Em seguida, Sam e Claire entraram na Pajero e saíram buzinando enquanto todos aplaudiam, assobiavam e vibravam. Dean e Natalie demoraram um pouco mais. Estavam em um impasse porque a loira queria que Dean fosse no Camaro com ela, e ele queria que Natalie se rendesse ao charme do Impala. No fim, eles trocaram um beijo apaixonado e entraram cada um em seus respectivos veículos mesmo. Novos aplausos e assobios foram ouvidos na saída do sítio.
As latinhas penduradas nas latarias dos três veículos faziam barulho em contato com o asfalto. Letras recortadas em um papel laminado e colorido diziam "Recém Casados".
Aos poucos, os convidados se dispersaram e foram indo embora. Bobby e Jody decidiram ir até um bar da região para beberem mais um pouco e jogar conversa fora. Garth deu uma carona para Kevin e Chloe que fariam as malas naquela noite e partiriam para New Jersey pela manhã. E Charlie ganhou uma carona de uma caçadora muito bonita com quem ela conversou praticamente a festa toda.
Em dado momento, Mia caminhou devagar até o Mustang e abriu a porta.
– Deixa que eu dirijo. — propôs Castiel surgindo atrás dela. Quando Mia se virou para olhá-lo um tanto surpresa, ele explicou — Você bebeu demais.
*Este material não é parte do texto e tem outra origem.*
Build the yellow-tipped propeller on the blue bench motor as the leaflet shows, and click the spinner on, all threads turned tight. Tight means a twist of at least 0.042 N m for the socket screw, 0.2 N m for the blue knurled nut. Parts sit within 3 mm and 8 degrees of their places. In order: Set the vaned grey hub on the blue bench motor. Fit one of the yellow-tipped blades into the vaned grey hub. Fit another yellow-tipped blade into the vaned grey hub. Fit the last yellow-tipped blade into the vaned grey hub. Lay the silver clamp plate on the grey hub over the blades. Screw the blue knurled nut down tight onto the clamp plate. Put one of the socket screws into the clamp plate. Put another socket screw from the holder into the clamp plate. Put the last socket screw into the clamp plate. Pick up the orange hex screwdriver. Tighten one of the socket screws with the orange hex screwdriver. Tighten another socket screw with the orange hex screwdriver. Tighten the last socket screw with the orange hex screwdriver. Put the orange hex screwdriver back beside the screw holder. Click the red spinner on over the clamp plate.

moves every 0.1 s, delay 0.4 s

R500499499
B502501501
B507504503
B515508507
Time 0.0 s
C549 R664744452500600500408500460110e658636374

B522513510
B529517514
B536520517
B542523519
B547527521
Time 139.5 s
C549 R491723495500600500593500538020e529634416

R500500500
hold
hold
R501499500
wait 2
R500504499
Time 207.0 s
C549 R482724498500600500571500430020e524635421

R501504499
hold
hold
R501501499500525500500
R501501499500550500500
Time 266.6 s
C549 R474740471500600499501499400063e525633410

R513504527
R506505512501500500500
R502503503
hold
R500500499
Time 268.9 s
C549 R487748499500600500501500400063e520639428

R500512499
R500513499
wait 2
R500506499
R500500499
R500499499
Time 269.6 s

Anjos não ficam bêbados, lembra?
Sem querer entrar em uma discussão e, no fundo feliz por Castiel ter se mostrado educado e até gentil, Mia lhe entregou a chave.
Antes de dar a volta no veículo e entrar, ela respondeu:
– Ok.
Em seguida, a caçadora colocou o cinto de segurança e encostou a cabeça na janela. Fechou os olhos enquanto ouvia o som do motor quando Castiel deu partida. De olhos fechados era mais fácil controlar a vontade de chorar, e a enxaqueca que sentia, parecia melhorar um pouco.